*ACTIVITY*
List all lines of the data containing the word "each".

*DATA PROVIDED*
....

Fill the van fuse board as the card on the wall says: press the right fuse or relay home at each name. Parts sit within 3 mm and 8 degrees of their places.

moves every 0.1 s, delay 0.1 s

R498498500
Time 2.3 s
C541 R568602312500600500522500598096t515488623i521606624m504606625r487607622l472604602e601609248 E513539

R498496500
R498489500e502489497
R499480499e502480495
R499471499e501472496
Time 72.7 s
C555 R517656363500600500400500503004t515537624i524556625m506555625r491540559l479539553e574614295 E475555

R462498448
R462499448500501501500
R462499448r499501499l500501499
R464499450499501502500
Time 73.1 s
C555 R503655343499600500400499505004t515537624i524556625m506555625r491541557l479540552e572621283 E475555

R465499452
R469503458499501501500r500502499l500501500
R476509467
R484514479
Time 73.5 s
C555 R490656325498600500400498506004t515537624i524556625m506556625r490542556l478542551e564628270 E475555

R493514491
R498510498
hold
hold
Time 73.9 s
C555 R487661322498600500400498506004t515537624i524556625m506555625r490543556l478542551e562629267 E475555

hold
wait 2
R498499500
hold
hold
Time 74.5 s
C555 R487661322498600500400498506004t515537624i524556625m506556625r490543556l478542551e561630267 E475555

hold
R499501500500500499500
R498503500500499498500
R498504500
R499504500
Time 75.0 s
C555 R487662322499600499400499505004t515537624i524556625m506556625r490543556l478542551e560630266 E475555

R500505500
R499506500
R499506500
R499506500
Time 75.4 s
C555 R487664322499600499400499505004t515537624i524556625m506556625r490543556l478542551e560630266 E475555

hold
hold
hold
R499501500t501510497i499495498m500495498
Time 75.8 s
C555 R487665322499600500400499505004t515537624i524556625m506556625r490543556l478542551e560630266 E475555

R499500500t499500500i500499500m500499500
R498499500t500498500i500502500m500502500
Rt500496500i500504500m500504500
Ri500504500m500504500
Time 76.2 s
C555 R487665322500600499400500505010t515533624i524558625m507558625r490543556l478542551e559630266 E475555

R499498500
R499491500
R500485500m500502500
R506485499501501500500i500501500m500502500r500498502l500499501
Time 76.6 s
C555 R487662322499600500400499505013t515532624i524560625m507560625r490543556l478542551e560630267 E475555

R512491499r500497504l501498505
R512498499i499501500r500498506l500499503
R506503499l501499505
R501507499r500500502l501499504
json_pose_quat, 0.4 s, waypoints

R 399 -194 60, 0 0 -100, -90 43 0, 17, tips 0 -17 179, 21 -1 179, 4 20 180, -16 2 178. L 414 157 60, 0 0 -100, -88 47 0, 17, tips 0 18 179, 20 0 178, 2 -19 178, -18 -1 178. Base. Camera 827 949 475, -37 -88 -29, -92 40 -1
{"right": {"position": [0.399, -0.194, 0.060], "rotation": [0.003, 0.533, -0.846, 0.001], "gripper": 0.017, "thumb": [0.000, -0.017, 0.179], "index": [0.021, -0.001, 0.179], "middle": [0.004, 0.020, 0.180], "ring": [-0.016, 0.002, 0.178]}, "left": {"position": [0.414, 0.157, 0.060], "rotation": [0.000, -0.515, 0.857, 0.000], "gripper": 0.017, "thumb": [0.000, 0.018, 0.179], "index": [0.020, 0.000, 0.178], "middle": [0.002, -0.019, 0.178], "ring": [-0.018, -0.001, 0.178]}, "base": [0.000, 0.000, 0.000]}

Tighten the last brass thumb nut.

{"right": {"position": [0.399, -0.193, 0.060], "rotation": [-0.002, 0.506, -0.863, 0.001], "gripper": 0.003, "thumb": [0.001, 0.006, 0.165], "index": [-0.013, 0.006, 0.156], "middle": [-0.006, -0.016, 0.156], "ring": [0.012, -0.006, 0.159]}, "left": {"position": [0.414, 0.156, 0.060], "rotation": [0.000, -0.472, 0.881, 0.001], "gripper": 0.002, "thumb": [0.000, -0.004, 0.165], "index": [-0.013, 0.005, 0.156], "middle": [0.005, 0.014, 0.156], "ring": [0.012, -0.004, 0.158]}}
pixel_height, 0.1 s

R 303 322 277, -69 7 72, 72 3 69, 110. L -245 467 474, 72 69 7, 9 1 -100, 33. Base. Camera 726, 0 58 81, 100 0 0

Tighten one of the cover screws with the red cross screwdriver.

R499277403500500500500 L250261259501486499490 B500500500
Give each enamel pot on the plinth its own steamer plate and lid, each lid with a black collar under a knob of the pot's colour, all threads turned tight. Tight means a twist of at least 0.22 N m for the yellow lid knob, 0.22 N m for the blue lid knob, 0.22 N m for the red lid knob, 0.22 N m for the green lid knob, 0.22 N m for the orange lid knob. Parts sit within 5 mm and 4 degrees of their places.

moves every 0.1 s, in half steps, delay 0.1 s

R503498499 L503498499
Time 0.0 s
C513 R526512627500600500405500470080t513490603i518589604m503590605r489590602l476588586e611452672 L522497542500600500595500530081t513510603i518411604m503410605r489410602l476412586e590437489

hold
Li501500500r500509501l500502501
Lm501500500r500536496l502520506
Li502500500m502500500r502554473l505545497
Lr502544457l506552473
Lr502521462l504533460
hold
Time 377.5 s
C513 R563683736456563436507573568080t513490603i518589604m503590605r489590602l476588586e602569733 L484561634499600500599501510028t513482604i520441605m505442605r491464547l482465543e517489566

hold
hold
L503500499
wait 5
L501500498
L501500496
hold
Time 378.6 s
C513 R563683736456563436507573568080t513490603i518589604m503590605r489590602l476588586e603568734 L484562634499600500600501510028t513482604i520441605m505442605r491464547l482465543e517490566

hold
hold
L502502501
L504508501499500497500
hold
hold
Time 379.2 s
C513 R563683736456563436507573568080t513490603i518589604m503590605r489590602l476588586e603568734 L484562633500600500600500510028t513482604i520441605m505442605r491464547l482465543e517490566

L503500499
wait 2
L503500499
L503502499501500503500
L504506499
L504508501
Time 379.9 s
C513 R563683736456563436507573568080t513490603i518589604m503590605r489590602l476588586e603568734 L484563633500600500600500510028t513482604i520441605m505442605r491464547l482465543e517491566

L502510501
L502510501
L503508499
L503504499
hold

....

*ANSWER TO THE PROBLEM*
Fill the van fuse board as the card on the wall says: press the right fuse or relay home at each name. Parts sit within 3 mm and 8 degrees of their places.
Give each enamel pot on the plinth its own steamer plate and lid, each lid with a black collar under a knob of the pot's colour, all threads turned tight. Tight means a twist of at least 0.22 N m for the yellow lid knob, 0.22 N m for the blue lid knob, 0.22 N m for the red lid knob, 0.22 N m for the green lid knob, 0.22 N m for the orange lid knob. Parts sit within 5 mm and 4 degrees of their places.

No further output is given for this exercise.